Using the amazing IKVM http://www.ikvm.net/index.html OpenNLP's java files can be converted to a .Net assembly (dll).
Thus allowing you to use the latest releases of OpenNLP from C# (or any other .net language).
So far the .Net assembly has succesfully been used for: Splitting, Tokenising, POS Tagging & Chunking.

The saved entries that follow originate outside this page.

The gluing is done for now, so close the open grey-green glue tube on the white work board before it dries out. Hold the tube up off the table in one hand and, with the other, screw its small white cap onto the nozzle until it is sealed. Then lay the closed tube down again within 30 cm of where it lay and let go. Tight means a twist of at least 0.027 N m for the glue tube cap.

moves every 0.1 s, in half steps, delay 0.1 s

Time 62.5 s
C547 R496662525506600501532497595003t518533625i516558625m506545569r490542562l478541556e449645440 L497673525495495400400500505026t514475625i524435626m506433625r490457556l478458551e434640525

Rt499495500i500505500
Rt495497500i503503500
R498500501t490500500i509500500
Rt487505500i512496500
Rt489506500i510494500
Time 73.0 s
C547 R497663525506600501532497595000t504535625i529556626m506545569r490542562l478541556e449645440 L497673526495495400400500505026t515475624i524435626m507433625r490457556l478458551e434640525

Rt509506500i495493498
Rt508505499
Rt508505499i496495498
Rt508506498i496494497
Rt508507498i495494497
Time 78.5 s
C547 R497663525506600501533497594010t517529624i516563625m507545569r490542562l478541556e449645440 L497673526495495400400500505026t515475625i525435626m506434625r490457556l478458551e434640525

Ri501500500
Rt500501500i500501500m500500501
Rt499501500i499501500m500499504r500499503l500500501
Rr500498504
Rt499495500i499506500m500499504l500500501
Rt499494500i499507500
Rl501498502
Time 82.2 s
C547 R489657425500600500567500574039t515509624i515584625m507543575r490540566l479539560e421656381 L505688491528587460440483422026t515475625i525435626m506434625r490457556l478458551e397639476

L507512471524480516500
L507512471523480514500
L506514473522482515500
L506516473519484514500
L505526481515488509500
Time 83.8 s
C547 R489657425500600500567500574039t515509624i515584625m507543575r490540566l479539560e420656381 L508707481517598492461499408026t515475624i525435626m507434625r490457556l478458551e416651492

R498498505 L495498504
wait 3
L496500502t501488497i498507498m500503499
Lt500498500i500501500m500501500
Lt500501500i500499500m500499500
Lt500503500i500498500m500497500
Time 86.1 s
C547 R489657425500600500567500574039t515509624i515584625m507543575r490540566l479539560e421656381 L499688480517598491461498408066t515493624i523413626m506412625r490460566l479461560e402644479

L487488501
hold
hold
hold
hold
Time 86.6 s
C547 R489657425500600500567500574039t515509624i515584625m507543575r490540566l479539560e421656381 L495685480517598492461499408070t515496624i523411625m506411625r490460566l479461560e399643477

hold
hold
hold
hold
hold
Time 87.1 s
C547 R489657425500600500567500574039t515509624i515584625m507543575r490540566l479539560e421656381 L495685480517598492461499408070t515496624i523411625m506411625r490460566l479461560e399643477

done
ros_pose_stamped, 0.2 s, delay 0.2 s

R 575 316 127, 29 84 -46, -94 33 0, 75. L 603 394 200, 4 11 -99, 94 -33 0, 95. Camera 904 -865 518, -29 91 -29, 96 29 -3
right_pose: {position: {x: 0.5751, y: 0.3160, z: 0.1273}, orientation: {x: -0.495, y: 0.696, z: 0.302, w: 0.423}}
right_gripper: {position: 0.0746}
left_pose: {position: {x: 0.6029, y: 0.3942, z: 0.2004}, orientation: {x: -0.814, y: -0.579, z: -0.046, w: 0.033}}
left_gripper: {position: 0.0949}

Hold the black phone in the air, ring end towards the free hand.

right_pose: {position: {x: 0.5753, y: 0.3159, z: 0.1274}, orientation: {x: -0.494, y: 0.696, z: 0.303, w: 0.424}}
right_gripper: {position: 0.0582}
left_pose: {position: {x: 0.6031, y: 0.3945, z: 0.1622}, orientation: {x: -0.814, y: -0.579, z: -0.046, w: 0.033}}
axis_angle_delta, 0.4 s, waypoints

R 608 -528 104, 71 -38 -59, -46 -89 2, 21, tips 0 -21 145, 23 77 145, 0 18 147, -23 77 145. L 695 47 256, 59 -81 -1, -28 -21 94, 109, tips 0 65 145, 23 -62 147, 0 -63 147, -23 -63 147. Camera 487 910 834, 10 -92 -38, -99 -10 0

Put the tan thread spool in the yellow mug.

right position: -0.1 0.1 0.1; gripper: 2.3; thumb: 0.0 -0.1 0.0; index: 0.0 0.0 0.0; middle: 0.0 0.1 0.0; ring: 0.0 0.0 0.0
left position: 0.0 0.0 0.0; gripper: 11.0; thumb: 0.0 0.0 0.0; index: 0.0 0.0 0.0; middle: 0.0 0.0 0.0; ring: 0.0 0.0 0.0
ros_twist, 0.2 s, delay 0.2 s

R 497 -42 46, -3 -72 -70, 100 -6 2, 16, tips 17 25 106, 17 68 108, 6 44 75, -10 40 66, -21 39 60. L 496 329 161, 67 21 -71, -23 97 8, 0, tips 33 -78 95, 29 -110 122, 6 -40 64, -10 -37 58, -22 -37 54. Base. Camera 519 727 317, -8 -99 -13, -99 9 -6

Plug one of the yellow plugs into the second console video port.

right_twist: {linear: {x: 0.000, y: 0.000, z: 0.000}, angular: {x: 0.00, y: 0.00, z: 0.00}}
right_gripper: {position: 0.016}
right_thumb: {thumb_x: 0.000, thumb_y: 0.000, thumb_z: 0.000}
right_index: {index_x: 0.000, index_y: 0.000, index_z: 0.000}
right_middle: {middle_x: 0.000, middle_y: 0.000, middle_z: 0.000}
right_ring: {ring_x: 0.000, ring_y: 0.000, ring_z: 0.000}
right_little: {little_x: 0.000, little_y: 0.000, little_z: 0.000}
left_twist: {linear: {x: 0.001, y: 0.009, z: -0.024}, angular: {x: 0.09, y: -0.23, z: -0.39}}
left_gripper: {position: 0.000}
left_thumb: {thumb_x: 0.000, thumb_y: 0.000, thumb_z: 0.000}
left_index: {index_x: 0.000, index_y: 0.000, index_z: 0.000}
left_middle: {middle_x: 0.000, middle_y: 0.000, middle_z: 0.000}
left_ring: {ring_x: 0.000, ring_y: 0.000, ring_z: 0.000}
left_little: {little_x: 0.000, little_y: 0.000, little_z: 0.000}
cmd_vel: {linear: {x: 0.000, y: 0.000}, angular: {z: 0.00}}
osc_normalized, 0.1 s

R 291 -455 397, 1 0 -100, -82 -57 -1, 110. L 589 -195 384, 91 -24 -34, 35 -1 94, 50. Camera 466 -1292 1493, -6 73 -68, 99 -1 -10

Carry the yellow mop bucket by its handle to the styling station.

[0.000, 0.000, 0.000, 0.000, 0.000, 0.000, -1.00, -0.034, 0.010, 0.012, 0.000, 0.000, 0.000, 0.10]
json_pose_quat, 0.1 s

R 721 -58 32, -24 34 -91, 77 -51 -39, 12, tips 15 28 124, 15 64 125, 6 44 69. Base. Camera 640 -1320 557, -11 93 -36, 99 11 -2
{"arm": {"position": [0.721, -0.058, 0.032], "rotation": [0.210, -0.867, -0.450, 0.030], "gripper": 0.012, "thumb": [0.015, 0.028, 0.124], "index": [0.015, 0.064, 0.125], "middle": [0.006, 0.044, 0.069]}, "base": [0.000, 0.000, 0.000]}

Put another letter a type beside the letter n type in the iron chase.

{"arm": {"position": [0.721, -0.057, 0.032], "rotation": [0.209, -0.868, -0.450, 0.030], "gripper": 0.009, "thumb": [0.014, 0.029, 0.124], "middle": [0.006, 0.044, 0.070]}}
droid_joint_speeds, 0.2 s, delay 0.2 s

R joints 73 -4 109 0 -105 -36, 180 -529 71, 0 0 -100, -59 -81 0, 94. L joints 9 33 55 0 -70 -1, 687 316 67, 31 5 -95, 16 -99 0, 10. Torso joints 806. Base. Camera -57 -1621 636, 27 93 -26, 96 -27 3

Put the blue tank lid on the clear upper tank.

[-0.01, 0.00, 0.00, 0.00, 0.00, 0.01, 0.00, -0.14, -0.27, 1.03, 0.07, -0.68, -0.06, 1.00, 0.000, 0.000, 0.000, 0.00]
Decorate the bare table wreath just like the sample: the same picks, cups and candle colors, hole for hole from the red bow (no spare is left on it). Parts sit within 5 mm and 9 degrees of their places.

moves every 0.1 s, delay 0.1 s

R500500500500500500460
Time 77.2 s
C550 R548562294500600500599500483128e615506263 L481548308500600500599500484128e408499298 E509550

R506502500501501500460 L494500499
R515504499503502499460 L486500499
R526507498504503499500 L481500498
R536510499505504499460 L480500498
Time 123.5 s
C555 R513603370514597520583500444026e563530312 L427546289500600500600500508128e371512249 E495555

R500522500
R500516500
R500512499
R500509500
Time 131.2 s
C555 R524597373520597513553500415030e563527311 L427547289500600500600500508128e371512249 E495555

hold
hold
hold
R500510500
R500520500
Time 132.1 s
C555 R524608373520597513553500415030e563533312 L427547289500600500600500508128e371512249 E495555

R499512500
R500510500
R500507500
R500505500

Full parsing has yet to be fully tested.
(Don't forget to unblock any downloaded files)
- Download & extract the latest OpenNlp release from http://incubator.apache.org/opennlp/download.cgi . At the time of writing this is apache-opennlp-1.5.1-incubating-bin.zip
- The three .jar files (opennlp-maxent-3.0.1-incubating.jar, jwnl-1.3.3.jar, opennlp-tools-1.5.1-incubating.jar) in the lib folder can be used to compile a .net assembly as follows.
- Download & extract the latest IKVM from http://sourceforge.net/projects/ikvm/files/ At the time of writing this is ikvmbin-0.46.0.1.zip.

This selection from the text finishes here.